The countryman seemed not to care a hang whether they went into the ditch or not. Fifty francs! He beat his horse as hard as he could with a stick fitted with a large copper ferule. The maddened beast galloped faster and faster. The cart leaped from one side of the road to the other, Marescal grew more and more terrified. [[155]]
“But it’s idiotic!” he shouted. “You’re going to upset us! Go slower, confound you! You’re mad, I tell you—mad! That’s it, you fool! Here we go!”
They went, indeed. The countryman clumsily pulled the wrong rein; the cart made a wilder jump and the whole outfit, cart, driver, passenger and load, plunged into the ditch in such a disastrous fashion that the countryman and Marescal found themselves on their stomachs with the cart on the top of them while the horse, entangled in the harness, with its heels in the air, beat a tattoo on the foot-board. Marescal presently discovered that none of his bones were broken. But the countryman was crushing him with his full weight. He tried to push him off. He could not.
Then he heard a kindly voice murmur in his ear: “Could you oblige me with a light, Rudolph?”
Marescal felt his body chill from head to foot. Death and only death could produce that impression of limbs already stiff and cold that nothing would ever warm again.
He muttered through chattering teeth: “The man of the express!”
“The man of the express, the very man,” echoed the voice at his ear-hole.
“The man of the terrace!” moaned Marescal.
“Quite right—the man of the express, the man of the terrace—and also the man of Monte Carlo and the man [[156]]of Boulevard Haussmann and the murderer of the two brothers Loubeaux and the accomplice of Aurelie, and the navigator of the boat and the driver of the cart. That gives you plenty of warriors to fight, old chap; and I venture to say that they can all hold their own.”

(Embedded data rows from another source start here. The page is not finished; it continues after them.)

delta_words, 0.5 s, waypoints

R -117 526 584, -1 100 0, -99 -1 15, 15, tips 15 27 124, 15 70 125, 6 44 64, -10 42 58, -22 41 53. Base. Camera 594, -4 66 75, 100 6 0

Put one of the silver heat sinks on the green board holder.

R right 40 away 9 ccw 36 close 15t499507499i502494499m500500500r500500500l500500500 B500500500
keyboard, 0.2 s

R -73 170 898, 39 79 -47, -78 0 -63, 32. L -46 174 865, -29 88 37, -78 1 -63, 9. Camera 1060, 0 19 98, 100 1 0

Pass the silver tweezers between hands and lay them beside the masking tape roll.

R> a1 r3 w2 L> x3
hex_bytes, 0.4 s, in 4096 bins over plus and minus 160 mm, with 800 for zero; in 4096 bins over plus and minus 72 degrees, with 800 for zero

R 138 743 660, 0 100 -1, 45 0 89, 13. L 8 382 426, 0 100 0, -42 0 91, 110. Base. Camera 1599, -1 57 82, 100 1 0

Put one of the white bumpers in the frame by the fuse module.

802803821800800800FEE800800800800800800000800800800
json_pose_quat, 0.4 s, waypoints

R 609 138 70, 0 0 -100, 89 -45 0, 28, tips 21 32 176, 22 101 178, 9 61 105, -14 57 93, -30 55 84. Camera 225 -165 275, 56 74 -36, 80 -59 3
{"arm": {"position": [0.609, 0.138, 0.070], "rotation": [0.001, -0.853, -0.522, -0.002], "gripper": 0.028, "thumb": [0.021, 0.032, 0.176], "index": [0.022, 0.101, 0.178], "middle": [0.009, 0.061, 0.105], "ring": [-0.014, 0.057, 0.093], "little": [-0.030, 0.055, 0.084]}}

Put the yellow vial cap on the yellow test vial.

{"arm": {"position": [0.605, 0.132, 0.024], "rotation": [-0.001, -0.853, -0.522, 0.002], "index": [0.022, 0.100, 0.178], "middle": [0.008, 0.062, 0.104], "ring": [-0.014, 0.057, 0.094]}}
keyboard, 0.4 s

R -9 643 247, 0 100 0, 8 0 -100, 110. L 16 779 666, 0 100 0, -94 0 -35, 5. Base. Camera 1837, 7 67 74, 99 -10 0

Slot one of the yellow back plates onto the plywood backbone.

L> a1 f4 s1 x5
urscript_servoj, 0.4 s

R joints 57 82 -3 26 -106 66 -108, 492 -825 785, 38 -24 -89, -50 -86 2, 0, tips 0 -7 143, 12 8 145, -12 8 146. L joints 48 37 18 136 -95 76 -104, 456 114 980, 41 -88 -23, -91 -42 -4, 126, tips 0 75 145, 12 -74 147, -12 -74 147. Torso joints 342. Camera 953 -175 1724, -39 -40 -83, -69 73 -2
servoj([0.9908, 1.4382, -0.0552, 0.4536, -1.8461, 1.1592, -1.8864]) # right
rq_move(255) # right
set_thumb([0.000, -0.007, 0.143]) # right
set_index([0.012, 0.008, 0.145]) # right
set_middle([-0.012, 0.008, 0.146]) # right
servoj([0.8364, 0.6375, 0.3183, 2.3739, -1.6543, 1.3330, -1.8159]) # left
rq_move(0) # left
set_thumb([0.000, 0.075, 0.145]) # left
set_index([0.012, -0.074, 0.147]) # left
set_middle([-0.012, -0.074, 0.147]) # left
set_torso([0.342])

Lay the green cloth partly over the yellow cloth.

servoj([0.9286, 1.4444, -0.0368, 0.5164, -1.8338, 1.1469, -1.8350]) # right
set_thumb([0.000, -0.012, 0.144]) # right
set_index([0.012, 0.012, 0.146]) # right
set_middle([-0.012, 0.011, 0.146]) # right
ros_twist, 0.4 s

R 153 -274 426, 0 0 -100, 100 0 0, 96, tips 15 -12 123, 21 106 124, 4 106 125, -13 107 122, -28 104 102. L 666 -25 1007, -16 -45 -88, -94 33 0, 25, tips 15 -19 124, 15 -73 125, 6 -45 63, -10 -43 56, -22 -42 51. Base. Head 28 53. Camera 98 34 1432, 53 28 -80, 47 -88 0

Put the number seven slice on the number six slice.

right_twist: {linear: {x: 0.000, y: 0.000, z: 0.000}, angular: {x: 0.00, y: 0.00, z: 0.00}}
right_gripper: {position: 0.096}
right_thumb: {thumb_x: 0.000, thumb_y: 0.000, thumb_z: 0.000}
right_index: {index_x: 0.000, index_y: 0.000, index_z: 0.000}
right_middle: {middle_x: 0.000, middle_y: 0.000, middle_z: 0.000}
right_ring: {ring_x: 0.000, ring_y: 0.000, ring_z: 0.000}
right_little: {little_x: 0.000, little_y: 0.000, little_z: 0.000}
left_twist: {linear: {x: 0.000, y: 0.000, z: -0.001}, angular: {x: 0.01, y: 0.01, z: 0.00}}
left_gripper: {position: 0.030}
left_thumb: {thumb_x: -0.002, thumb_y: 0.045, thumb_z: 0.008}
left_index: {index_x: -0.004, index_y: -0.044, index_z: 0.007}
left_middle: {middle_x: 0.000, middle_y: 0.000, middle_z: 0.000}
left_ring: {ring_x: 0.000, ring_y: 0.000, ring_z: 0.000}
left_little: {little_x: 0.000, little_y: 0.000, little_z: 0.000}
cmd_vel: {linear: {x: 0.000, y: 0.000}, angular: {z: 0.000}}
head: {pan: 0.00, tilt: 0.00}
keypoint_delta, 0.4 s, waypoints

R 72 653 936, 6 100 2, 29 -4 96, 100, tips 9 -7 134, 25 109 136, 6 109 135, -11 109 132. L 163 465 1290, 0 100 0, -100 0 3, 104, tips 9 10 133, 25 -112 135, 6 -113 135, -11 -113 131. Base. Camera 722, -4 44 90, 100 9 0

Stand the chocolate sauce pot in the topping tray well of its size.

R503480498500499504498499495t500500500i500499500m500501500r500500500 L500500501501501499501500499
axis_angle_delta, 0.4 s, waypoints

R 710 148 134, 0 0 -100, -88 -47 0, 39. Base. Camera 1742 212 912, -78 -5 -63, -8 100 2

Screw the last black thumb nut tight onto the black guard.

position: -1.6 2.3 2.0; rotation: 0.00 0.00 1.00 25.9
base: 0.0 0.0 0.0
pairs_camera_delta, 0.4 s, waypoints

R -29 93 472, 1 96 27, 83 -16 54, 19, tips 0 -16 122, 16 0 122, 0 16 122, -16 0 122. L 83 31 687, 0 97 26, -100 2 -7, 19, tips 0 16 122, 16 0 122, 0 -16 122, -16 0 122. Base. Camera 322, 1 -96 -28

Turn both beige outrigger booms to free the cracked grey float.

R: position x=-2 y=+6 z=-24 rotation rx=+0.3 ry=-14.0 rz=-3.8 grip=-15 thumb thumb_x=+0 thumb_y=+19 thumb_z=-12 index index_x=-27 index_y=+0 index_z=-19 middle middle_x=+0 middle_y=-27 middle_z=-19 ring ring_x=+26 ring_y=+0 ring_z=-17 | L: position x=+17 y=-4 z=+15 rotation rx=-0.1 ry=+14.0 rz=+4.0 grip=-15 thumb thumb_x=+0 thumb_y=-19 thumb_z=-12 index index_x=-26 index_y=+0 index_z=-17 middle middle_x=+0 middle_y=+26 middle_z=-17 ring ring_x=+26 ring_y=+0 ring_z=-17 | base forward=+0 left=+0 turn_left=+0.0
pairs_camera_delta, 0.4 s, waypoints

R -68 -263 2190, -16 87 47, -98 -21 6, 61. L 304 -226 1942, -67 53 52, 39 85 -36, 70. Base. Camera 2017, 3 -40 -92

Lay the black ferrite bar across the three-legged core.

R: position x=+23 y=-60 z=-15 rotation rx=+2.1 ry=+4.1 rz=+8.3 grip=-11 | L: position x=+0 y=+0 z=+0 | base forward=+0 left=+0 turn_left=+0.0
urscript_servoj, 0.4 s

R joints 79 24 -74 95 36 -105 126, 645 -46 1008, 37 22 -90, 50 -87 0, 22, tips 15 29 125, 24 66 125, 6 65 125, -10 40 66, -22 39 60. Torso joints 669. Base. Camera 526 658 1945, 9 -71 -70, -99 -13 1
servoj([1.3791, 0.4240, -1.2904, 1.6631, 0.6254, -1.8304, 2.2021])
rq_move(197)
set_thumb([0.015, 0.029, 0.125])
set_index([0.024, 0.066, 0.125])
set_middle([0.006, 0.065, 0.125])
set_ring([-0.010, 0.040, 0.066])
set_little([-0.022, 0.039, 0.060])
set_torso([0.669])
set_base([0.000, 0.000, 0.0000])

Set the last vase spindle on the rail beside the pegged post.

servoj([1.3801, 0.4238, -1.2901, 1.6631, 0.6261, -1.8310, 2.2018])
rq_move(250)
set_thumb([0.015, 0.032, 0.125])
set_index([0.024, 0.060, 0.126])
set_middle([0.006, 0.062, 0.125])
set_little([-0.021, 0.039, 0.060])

The horse had finished its drumming on the foot-board and scrambled to its feet and dragged the cart off them. Ralph sat up, on the small of the detective’s back, quietly drew off his big cloak, and wrapped it round the detective, so paralyzing his legs and arms. He caught the reins, pulled the cart towards him and, keeping a foot painfully on the detective’s back, stripped the horse of the traces and reins and bound Marescal with excessive tightness. Then he picked him up and carried him to the top of the high embankment into a thicket. He went down again, came back with a couple of straps from the harness, and fastened the detective by the neck and chest to the trunk of a birch.